Hello everyone,
There is a type of errata on a few CPUs where if they initiate a power down request which gets denied then attempting to power down again can fail in a deadlock. In essence, after the PE's power down sequence which ends on a WFI, but before actual power down, there exists a small window where an external event can interrupt the power down and cause the PE to continue after the WFI. Attempting to power down again after that can result in a deadlock. Affected CPUs are the Neoverse N2, Makalu ELP (Cortex X3), and Cortex A710.
The SDEN [1] suggests to set the chicken bit CPUACTLR2_EL1[36] before the power down sequence and to clear it after coming out of the WFI (on anything other than RESET).
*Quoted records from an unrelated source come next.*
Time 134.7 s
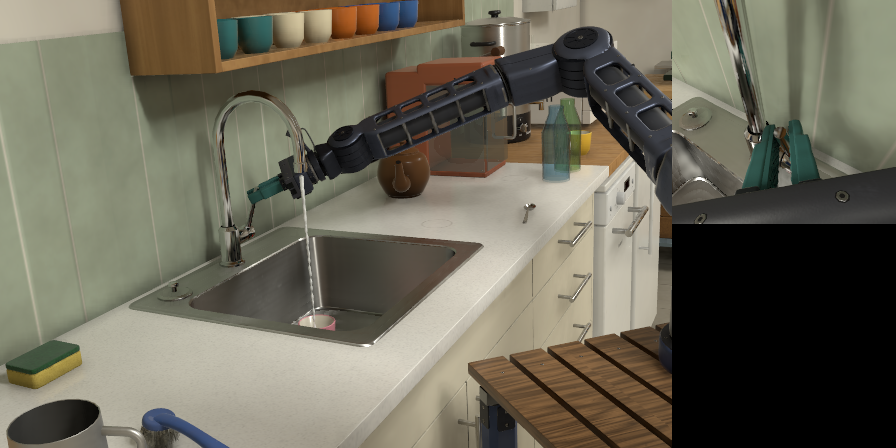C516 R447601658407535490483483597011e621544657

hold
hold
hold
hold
The mitigations [2] set the bit in the `core_pwr_dwn` of each CPU but never clear it. This is because in the generic TF-A code path the WFI ends up being called in an infinite loop with the only way to come out of it being RESET. Most platforms with custom `pwr_domain_pwr_down_wfi` end up in the same loop or unrelated hardware reset mechanisms that avoid the errata. However, a few platforms could continue running as normal without going through a hardware reset which would require special treatment.
The four problematic platforms are: * amlogic gxl and g12a: they fake a reset by manually calling the reset entrypoint on their primary CPUs only. This will leave the chicken bit set after reset. * socionext uniphier: same as amlogic but on all CPUs. * nxp (common code): I hope I understand what the platform is trying to do but there are 2 paths that raise an eyebrow: `_psci_sys_pwrdn_wfi` which has a single non-looped wfi (which could return as above) and `_psci_cpu_off_wfi` which seems to accept waking up as normal behaviour. The former path is a simple fix but the latter is the same case as amlogic and socionext. Due to its complexity I have not proposed any modification on either path.
Finally, nvidia tegra and renesas (common code) have acceptable behaviour as far as the errata are concerned, however, they end up in the wfi loop only after a panic sequence. Although not problematic, this stands out.
For all six platforms above there are a few options on how to proceed, the preferred one being to bring them in line with what everyone else does. Alternatively, ignoring the errata would be ok if these platforms never intend to use these CPUs. It must be noted, however, that it appears to be a family of errata, and these may not be all CPUs affected.
[1]: the wording is identical for all 3 cores. For Neoverse N2: https://developer.arm.com/documentation/SDEN1982442/latest/ [2]: https://review.trustedfirmware.org/c/TF-A/trusted-firmware-a/+/17157/1
Regards, Boyan